Ahead of its full programme launch on July 6, the Edinburgh International Film Festival (EIFF) has announced that its opening film will be Silent Roar by first-time Scottish director Johnny Barrington.

Shot entirely on location on Lewis and billed by EIFF as “a teenage tale of surfing, sex and hellfire”, it tells the story of Dondo, a young surfer grieving the recent loss of his father at sea who falls in with Sas, a rebellious girl in his class at school. When a Minister arrives on the island, Dondo begins to experience strange visions.

Louis McCartney and Ella Lily Hyland star, and the film is produced by Skye-based Young Films, run by Scottish film veteran Chris Young and the company behind The Inbetweeners Movie.

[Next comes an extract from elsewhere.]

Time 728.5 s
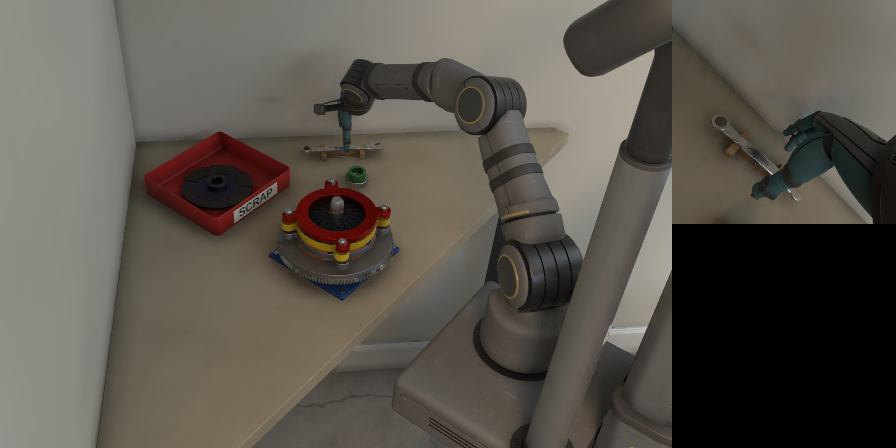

Extra backing came from Screen Scotland, BBC Films and the British Film Institute, and the score is by acclaimed composer Hannah Peel.

“I’m delighted for Silent Roar to have its world premiere at EIFF, and start its life from a festival and a city so close to my heart,” said Mr Barrington. “The film is a fun ride into surfing, death and the cosmos and awkward high school memories from the 1990s. The shoot was the best time of my life, with the best cast and crew in the world sweating creative blood … What formed is a story well wadded with ineffable nonsense, tears and laughter.” 

Last year’s EIFF also opened with a debut feature from a young Scottish director – Charlotte Wells’s Aftersun, which later picked up an Oscar nomination – but Mr Barrington’s work is also notable for signalling the return of the festival itself.

In October 2022 the charity body which ran the EIFF, the Centre for the Moving Image (CMI), went into administration throwing the future of the EIFF into question and forcing the closure of the Filmhouse cinema as well as its sister venue in Aberdeen, the Belmont.

Both cinemas remain closed in the wake of the CMI’s demise, however the EIFF has appointed a new programme director and will hold its 2023 festival within the Edinburgh International Festival before branching out on its own again next year.

Commenting on Silent Road, Ms Taylor said: “Johnny Barrington renders the Hebridean landscape, shot on film, as something strange and elemental: a place where we can see transgressive explorations of mourning exist alongside witty forays into religion and teenage hormonal curiosity. Stylistically, Silent Roar is the kind of bold, vivid and highly absorbing cinema that EIFF wants to champion, and we can’t wait to give the film a beautiful launch into the world.”